Re: Current download speed in progress bar
Daniel Stenberg [EMAIL PROTECTED] writes: On Tue, 9 Apr 2002, Hrvoje Niksic wrote: Should we revert to the average speed for ETA, or is there a smarter way to handle it? What are other downloaders doing? I'll grab the other part and explain what curl does. It shows a current speed based on the past five seconds, Does it mean that the speed doesn't change for five seconds, or that you always show the *current* speed, but relative to the last five seconds? I may be missing something, but I don't see how to efficiently implement the latter.
Re: Current download speed in progress bar
Tony Lewis [EMAIL PROTECTED] writes: I'm often annoyed by ETA estimates that make no sense.
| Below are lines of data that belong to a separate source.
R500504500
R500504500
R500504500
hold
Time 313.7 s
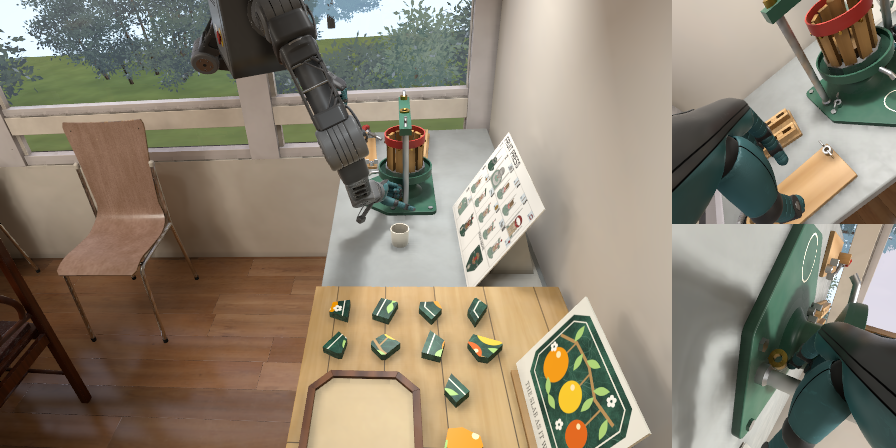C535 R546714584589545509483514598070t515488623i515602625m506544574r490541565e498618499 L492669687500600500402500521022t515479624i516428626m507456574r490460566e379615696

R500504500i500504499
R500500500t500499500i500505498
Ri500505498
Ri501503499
How about showing two values -- something like: ETA at average speed: 1:05:17 ETA at current speed: 15:05 The problem is that Wget is limited by what fits in one line. I'd like to keep enough space for the progress bar, so I can add no additional information.
Re: Current download speed in progress bar
Tony Lewis [EMAIL PROTECTED] writes: Could you keep an array of speeds that is updated once a second such that the value from six seconds ago is discarded and when the value for the second that just ended is recorded? Right now I'm doing that kind of trick, but for the last N reads from the network. This translates to a larger interval for slower downloads, and the other way around, which is, I think, what one would want.
Re: Current download speed in progress bar
Andre Majorel [EMAIL PROTECTED] writes: If find it very annoying when a downloader plays yoyo with the remaining time. IMHO, remaining time is by nature a long term thing and short term jitter should not cause it to go up and down. Agreed wholeheartedly, but how would you *implement* a non-jittering ETA? Do you think it makes sense the way 1.8.1 does it, i.e. to calculate the ETA from the average speed?
Re: Current download speed in progress bar
Daniel Stenberg [EMAIL PROTECTED] writes: The meter is updated maximum once per second, I don't think it makes sense to update the screen faster than that. Maybe not, but I sort of like it. Wget's progress bar refreshes the screen (not more than) five times per second, and I like the idea of refreshing the download speed along with the amount. However, I've added the code to limit the ETA change to once per second. I've come up with a similar scheme you are describing, except I now use smaller subintervals. In other words, at compile-time you can independently choose how much you're going in the past, and in how many chunks that's divided. I've defaulted it to 3 seconds and 30 intervals, respectively. This basicly explains what curl does, not saying it is any particularly scientific way or anything, I've just found this info interesting. Thanks for the info; I appreciate it.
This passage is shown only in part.